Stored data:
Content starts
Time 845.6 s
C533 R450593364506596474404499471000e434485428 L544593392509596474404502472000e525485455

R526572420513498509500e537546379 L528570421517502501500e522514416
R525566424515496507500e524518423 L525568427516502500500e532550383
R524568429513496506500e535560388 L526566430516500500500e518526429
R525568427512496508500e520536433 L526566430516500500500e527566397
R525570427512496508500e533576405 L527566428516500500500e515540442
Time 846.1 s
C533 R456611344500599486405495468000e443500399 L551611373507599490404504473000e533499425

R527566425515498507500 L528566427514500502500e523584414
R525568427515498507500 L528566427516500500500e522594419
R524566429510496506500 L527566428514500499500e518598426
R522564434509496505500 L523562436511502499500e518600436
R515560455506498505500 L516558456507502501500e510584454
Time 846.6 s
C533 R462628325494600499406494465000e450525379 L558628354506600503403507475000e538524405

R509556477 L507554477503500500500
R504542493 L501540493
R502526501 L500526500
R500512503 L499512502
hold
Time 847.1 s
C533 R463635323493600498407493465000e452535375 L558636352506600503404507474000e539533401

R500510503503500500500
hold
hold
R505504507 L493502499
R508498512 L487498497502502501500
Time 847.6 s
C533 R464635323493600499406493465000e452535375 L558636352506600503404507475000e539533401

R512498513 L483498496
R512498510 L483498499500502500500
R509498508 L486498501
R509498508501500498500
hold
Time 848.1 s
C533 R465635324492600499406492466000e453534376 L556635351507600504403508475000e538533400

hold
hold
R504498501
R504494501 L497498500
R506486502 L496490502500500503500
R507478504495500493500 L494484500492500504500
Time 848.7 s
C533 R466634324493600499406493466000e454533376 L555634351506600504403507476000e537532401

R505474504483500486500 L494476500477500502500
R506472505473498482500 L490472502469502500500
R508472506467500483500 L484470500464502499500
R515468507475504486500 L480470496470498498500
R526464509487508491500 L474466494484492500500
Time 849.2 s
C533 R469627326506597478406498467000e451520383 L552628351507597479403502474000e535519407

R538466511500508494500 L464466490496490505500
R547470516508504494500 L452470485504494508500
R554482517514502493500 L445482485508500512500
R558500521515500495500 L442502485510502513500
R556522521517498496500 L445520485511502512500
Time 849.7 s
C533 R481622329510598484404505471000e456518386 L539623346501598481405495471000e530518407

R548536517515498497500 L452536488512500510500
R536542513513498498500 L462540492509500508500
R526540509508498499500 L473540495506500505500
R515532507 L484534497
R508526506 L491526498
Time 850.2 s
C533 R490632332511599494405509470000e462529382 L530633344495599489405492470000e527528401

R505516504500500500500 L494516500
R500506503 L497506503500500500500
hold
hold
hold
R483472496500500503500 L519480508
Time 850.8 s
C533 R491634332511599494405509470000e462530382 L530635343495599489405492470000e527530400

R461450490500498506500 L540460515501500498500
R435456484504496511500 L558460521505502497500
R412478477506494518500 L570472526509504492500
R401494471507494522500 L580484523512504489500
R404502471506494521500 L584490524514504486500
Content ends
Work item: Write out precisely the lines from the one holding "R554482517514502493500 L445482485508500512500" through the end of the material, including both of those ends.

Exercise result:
R554482517514502493500 L445482485508500512500
R558500521515500495500 L442502485510502513500
R556522521517498496500 L445520485511502512500
Time 849.7 s
C533 R481622329510598484404505471000e456518386 L539623346501598481405495471000e530518407

R548536517515498497500 L452536488512500510500
R536542513513498498500 L462540492509500508500
R526540509508498499500 L473540495506500505500
R515532507 L484534497
R508526506 L491526498
Time 850.2 s
C533 R490632332511599494405509470000e462529382 L530633344495599489405492470000e527528401

R505516504500500500500 L494516500
R500506503 L497506503500500500500
hold
hold
hold
R483472496500500503500 L519480508
Time 850.8 s
C533 R491634332511599494405509470000e462530382 L530635343495599489405492470000e527530400

R461450490500498506500 L540460515501500498500
R435456484504496511500 L558460521505502497500
R412478477506494518500 L570472526509504492500
R401494471507494522500 L580484523512504489500
R404502471506494521500 L584490524514504486500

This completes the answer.